We are chatting about his magisterial exhibition of more than 100 works, taken over 23 years, which opens on Saturday at the Stevenson gallery in Cape Town. 

“And I think it’s because it pushes that button of mortality and life for the passing of time, which photography has a relationship with.”

In the new show Hugo, who became globally famous — for some critics, infamous — with the powerful, engrossing pictures he took between 2005 and 2007 of Nigerian animal handlers and itinerant minstrels with their hyenas, baboons and rock pythons, has shifted his focus to birth, death and the rites between.

Like The Hyena and Other Men, his previous series functioned as visual essays. For example from the stark studio portraits of South Africans with albinism Looking Aside (2003 to 2006) to Rwanda: Vestiges of a Genocide (2011), also Permanent Error (2010), about people in an impoverished settlement in Ghana, which is the second-largest e-waste processing area in West Africa, and then photographs of Nigerian actors in make-up in Nollywood (2009).

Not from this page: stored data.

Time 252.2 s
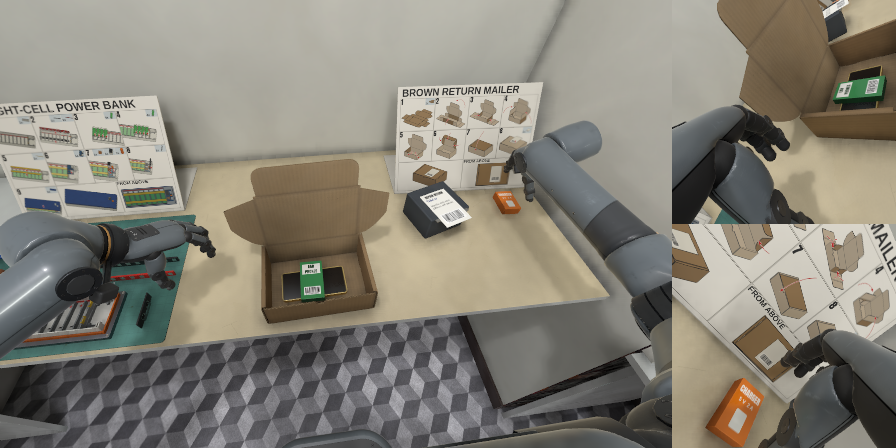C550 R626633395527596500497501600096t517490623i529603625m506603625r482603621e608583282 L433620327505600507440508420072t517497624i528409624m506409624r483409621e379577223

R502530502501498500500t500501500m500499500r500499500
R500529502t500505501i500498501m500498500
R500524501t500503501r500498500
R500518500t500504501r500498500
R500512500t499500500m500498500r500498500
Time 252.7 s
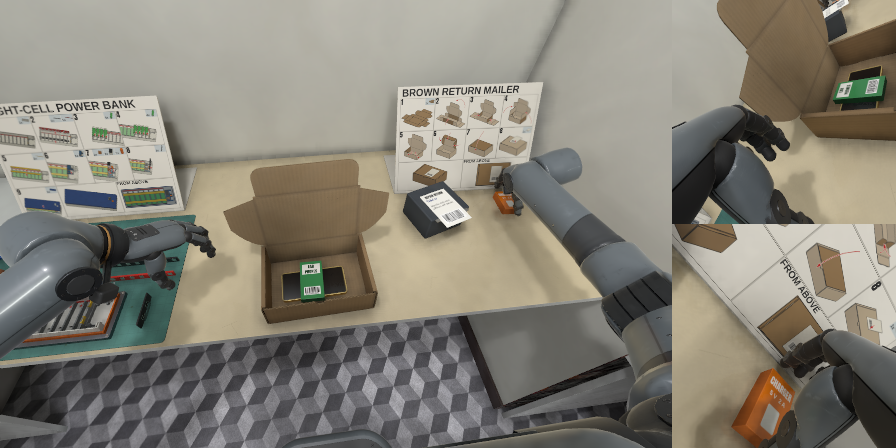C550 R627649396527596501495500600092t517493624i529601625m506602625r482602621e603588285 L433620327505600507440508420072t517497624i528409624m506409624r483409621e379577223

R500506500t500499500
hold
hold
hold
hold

Titled What the Light Falls On, the new exhibition is a free-ranging meditation on life itself. It is a response to photographic pioneer Helmar Lerski’s assertion that “in every human being there is everything; the question is only what the light falls on”.

I ask Hugo if it can also be read metaphorically, as in light versus darkness.

“Absolutely. It’s not just literal.”

Hugo is in his new studio in Woodstock near Cape Town harbour, and I am in Joburg. He is giving me a virtual artist walkabout through the exhibition from his laptop, flicking through the works on Zoom, while explaining this sprawling project, his most ambitious to date: portraiture, landscape and still life.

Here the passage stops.